The Time Machine
How does it work ?
The #DeLorean #timemachine is a fictional automobile-based time travel vehicle device featured in the Back to the Future franchise.
In the feature film series, Dr. Emmett L. Brown builds a time machine from a retrofitted #DMC DeLorean car, to gain insights into history and the future. Instead, he and Marty McFly end up using it to travel across 130 years of Hill Valley history to change the past for the better and to undo the negative effects of time travel.
The car requires 1.21 gigawatts of power, and needs to travel 88 miles per hour so it can time travel. The official Back to the Future DeLorean can be viewed at the Petersen Automotive Museum
Operation of the #DeLorean #Timemachine
The control of the time machine is the same in all three films. The operator is seated inside the DeLorean (except the first time, when a remote control is used), and turns on the time circuits, activating a unit containing multiple fourteen- and seven-segment displays that shows the :
Destination (Red),
Present (Green)
Last-departed (Yellow) dates and times.
After entering a target date, the operator accelerates the car to #88 miles per hour (141.6 km/h), which activates the flux capacitor.
As it accelerates, several coils around the body glow blue/white while a burst of light appears in front of it.
Surrounded by electrical current similar to a Tesla coil, the whole car vanishes in a flash of white/blue light seconds later, leaving a pair of fiery tire tracks.
A digital speedometer is attached to the dashboard so that the operator can accurately gauge the car's speed.
Observers outside the vehicle see an implosion of plasma as the vehicle disappears, while occupants within the vehicle see a quick flash of light and instantaneously arrive at the target time in the same spatial location (relative to the Earth) as when it departed.
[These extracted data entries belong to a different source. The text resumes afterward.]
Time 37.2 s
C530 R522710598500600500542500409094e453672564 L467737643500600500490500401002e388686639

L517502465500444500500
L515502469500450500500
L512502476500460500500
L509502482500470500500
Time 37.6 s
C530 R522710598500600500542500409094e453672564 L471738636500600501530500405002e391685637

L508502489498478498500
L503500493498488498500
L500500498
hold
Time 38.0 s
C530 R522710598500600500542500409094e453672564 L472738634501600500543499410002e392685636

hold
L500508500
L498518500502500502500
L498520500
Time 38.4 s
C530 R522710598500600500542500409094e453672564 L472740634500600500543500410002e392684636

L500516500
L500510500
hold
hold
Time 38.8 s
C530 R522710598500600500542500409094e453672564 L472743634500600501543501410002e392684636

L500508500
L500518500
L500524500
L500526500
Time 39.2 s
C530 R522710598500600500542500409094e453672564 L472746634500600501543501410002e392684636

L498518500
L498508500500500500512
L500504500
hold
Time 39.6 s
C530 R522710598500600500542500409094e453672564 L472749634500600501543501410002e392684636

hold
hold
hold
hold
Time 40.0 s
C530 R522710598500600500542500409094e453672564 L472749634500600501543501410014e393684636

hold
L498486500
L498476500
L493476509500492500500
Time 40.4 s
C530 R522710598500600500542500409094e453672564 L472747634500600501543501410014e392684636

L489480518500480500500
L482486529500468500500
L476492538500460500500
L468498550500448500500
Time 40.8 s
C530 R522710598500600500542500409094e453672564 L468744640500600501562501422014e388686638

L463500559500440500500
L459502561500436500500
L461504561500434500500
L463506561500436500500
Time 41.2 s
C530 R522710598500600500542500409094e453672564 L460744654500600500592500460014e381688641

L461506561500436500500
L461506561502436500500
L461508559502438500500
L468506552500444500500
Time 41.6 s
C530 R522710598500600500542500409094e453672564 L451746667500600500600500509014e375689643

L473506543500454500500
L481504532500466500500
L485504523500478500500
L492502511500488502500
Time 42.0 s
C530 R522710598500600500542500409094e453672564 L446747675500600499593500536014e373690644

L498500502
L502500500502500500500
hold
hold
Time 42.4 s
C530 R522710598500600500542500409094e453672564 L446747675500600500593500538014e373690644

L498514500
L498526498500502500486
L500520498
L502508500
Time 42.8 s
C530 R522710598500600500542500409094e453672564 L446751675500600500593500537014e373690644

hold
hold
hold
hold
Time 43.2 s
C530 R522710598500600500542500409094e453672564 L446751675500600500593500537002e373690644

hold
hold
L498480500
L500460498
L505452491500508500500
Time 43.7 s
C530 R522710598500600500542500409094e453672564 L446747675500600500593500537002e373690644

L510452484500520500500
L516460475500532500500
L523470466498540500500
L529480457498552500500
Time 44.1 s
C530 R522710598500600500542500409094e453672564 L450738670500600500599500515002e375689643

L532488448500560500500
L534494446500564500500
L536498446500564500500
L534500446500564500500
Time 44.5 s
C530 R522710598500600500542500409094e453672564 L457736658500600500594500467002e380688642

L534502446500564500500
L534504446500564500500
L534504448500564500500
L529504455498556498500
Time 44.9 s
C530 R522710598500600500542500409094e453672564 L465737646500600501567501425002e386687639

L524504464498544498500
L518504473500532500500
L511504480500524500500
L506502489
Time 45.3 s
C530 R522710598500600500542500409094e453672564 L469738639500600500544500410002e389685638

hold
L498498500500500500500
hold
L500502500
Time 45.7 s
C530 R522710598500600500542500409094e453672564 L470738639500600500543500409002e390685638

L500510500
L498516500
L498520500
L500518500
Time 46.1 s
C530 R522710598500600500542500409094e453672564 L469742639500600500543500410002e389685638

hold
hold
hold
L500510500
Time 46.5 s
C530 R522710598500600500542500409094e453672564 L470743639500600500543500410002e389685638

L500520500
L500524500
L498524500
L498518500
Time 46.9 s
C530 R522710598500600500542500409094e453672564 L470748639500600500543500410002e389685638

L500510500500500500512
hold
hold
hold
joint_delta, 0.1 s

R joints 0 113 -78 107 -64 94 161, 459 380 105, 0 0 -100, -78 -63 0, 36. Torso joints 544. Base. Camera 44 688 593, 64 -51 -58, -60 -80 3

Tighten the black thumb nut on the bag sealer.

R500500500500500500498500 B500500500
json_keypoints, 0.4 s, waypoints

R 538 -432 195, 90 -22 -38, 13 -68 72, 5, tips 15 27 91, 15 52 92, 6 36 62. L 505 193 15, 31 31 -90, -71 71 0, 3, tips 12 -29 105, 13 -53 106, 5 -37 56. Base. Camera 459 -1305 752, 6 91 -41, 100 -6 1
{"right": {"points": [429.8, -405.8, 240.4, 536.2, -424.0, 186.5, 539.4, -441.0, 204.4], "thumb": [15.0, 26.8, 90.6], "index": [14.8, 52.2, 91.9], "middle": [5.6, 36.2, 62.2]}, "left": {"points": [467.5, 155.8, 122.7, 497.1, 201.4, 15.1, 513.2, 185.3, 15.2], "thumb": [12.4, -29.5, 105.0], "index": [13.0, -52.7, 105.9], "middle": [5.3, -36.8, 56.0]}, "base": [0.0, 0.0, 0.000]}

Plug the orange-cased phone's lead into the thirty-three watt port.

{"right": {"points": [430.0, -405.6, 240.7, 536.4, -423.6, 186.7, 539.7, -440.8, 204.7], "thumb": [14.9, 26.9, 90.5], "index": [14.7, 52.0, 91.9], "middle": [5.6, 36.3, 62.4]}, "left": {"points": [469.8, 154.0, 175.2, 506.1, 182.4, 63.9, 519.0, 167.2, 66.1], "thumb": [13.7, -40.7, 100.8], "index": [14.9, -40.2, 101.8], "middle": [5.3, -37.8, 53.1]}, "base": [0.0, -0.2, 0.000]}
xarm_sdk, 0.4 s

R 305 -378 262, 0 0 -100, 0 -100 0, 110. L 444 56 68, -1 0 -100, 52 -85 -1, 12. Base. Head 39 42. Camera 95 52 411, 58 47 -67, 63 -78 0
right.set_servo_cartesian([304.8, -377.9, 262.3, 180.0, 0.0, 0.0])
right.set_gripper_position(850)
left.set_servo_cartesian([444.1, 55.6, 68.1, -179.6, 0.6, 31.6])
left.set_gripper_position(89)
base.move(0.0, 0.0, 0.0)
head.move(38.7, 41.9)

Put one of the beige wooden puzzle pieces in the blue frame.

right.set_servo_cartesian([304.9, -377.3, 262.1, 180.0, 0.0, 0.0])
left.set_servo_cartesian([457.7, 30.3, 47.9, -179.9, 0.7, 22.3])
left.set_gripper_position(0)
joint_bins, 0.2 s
In the destination time, immediately before the car's arrival, three large and loud flashes occur at the point from which the car emerges from its time travel. After the trip, the exterior of the DeLorean is extremely cold, and frost forms from atmospheric moisture all over the car's body and also thermal heaters on the back of the vehicle
A few technical glitches with the DeLorean hinder time travel for its users :
In the first film, the car has starter problems and has a hard time restarting once stopped, much to Marty's repeated frustration
In the second movie, the destination time display malfunctions and shows random dates (mostly January 1, 1885), which partially cause Doc to be sent to 1885.
In the third movie, the flying circuits (added by Doc in 2015), fuel line, and fuel injection manifold are damaged, preventing the car from moving under its own power
#DeLorean Power ..... !
The time machine is electric and requires a power input of 1.21 gigawatts (1,620,000 hp) to operate
Originally provided by a plutonium-fueled nuclear reactor (in the first movie), #DocBrown has no access to plutonium in 1955, so he outfits the car with a large pole and hook in order to channel the power of a lightning bolt into the #FluxCapacitor and send #Marty back to 1985.
During Doc's first visit to 2015, he has the machine refitted to Hover above ground in addition to standard road driving, and he replaces the nuclear reactor with a Mr. Fusion generator that uses garbage as fuel.
Although the #MrFusion unit provides the required power for the time machine, the DeLorean is still powered by an internal 2.8 V6 PRV combustion engine for propulsion.
The fuel line is damaged during Marty's trip to 1885 in Back to the Future Part III; after he and Doc patch it, they attempt to use whiskey as a replacement fuel since commercial gasoline is not yet available.
The test fails, damaging the car's fuel injection manifold and leaving it unable to travel under its own power.
Doc and Marty consider options to reach the required 88 mph such as :
Pulling it with horses, which fails because the car barely breaks 20 mph) but ultimately settle on pushing the car with a steam locomotive.
For the extra power needed to push the DeLorean up to speed, Doc adds his own version of "Presto Logs" (a chemically treated mixture of pressed wood and anthracite) to the locomotive's boiler and chooses a location with a straight section of track long enough to achieve 88 mph
The power required is pronounced in the film as one point twenty-one "jigowatts".
While the closed-captioning in home video versions spells the word as it appears in the script, jigowatt, the actual spelling matches the standard prefix and the term for power of "One Billion Watts": Gigawatt.
Although rarely used, the "j" sound at the beginning of the SI prefix "giga-" is an acceptable pronunciation for "gigawatt."